Paul Édouard Passy (/fr/; 13 January 1859, Versailles – 21 March 1940, Bourg-la-Reine) was a French linguist, founder of the International Phonetic Association in 1886.
He took part in the elaboration of the International Phonetic Alphabet.

==Early life==
Paul Passy was born into a notable French family: his father Frédéric, a noted economist and politician, was the first recipient (along with Henry Dunant) of the Nobel Peace Prize in 1901. Passy mastered English, German, and Italian as a child, and studied Sanskrit at the École des Hautes Études. He graduated from university at 19 and spent ten years as a language teacher (English and German) in public schools as an alternative to military service. Around this time he also became a committed Christian.

==Career==
Passy was largely self-taught in phonetics; his interest was prompted by his dissatisfaction with the methods of language teaching at the time. In 1886, Passy founded the Phonetic Teachers' Association, which later became the International Phonetic Association. His friend Otto Jespersen was an early member of the association.

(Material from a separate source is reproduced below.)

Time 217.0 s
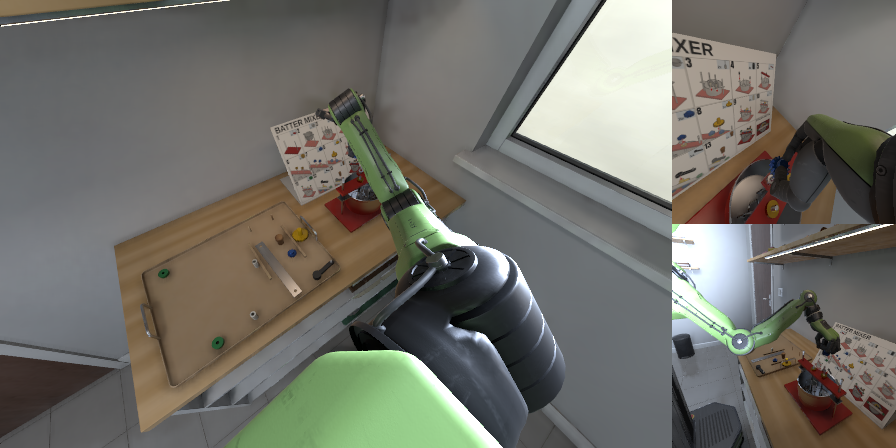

Passy gave private lessons in phonetics and French pronunciation at his home in Bourg-la-Reine; among his students was Daniel Jones. In 1894, he took up a chair in General and Comparative Phonetics at the École des Hautes Études (a position created especially for him), and by 1897 had become an assistant director of the school. Apart from a four-year hiatus beginning in 1913, when he was dismissed on political grounds for opposing an extension to mandatory military service, he remained at the École des Hautes Études until his retirement in 1926.

In 1896, he began to give lectures and practical phonetics classes at the Sorbonne, where he was the first teacher to insist that women be allowed to attend his classes.

==Religion==
Passy was devoted to Christian socialism. He founded an agricultural colony called Liéfra, named after Liberté, égalité, fraternité, near Fontette, Aube.